As far as I understand, interfaces can be implemented either explicitly or implicitly:

interface IFoo
{
    void Bar();
}

//implicit implementation
class Foo1 : IFoo
{
    public void Bar(){}
}

//explicit implementation
class Foo2 : IFoo
{
    void IFoo.Bar(){}
}

Now the explicit implementation can only be called by calling the interface method, while the implicit implementation can be called directly on an instance of the class:

class Baz
{
    void Ba()
    {
        Foo1 foo1 = new Foo1();
        foo1.Bar();

        Foo2 foo2 = new Foo2();
        foo2.Bar();    //syntax error

        IFoo foo2_explicit = new Foo2();
        foo2_explicit.Bar();
    }
}

Thus, using explicit interface implementations, one cannot accidentally call a method on a concrete class, but one has to call the interface method. Does this prevent tightly coupled code as is one purpose of DI or am I barking up the wrong tree here? After all, one cannot accidently write a constructor or method that gets a concrete class injected instead of an interface:

class Baz
{
    void Ba(Foo2 foo)
    {
        foo.Bar(); //syntax error
    }

    void Bb(IFoo foo)
    {
        foo.Bar();
    }
}
Tamberg answered 28/7, 2015 at 11:17 Comment(2)
Could you update your code to use IFoo instead of Foo? It's confusing in my opinion...Defrock
Done - sorry, usually I respect code conventions...Tamberg
P
8

Normally, the purpose of Dependency Injection is decoupling, which you achieve by injecting the abstraction into its client:

public class Baz
{
    private readonly IFoo foo;

    public Baz(IFoo foo)
    {
        this.foo = foo;
    }

    // Members using this.foo go here...
}

This ensures that Baz depends on IFoo, and is decoupled from any concrete implementation.

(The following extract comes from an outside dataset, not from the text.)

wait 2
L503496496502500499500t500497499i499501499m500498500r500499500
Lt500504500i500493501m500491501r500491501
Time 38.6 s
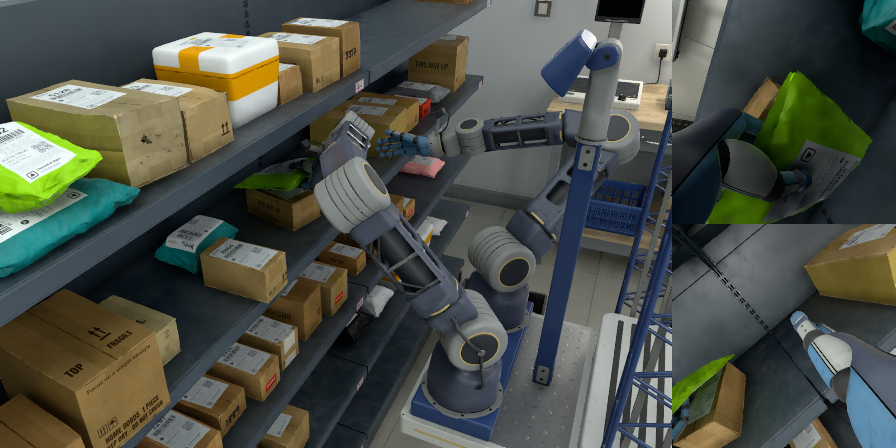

Whether or not a concrete class implements IFoo implicitly or explicitly makes no difference.

Once in a while, a class may have a Concrete Dependency, but this isn't particularly normal; and when it happens, the concrete dependency is concrete, so often will not implement an interface at all. Explicit versus implicit interface implementation is irrelevant in such cases.

Podium answered 28/7, 2015 at 11:36 Comment(2)
That's what I was trying to get at. If for some obscure reason one didn't pay attention and wrote a constructor expecting a concrete class: public Baz(Foo1 foo), the use of explicit interface implementations would forbid any calls to the object's methods. Trying to cast around a concrete implementation to its interface would ring some alarm bells, then, wouldn't it?Tamberg
If you accidentally add a constructor expecting the concrete class, then you've just lost the decoupling that's the purpose of Dependency Injection. That's a much bigger problem with the service, and should be solved at the root of the problem, instead of patched by some arbitrary client.Podium
A
1

If your class is in container, then you use interface. So, there are no benefits.

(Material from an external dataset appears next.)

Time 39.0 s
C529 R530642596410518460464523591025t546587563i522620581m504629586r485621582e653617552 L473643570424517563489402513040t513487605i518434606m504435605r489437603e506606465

But, if you use your class directly (in tests for example) you have to cast to access the method and it is not convenient.

Total: 0 advantages when you use class in container and bad for tests.

Apparatus answered 28/7, 2015 at 11:35 Comment(0)
D
0

In my opinion, in general one should always keep a reference to an object whose type is "just enough" to use. Consider the following example:

public interface IDo
{
    void Do();
}

public interface IWatch
{
    void Watch();
}

public class Foo : IDo, IWatch
{
    public void Dummy() { }

    public void Watch() { }

    public void Do() { }
}

and then:

//I only want to use Do()
IDo aFoo = new Foo();

//I only want to use Watch()
IWatch bFoo = new Foo();

//I want to use stuff from Foo and optionally stuff from IDo or IWatch
Foo cFoo = new Foo();

When it comes to using dependency injection containers like MEF or Unity you should use an interface to export an object into the container and import it with the same interface type.

Following these patterns I don't really see a benefit in using explicit interface implementations. (It also makes locating your implementation methods more difficult in the standard Visual Studio comboboxes above your text editor)

Defrock answered 28/7, 2015 at 11:40 Comment(0)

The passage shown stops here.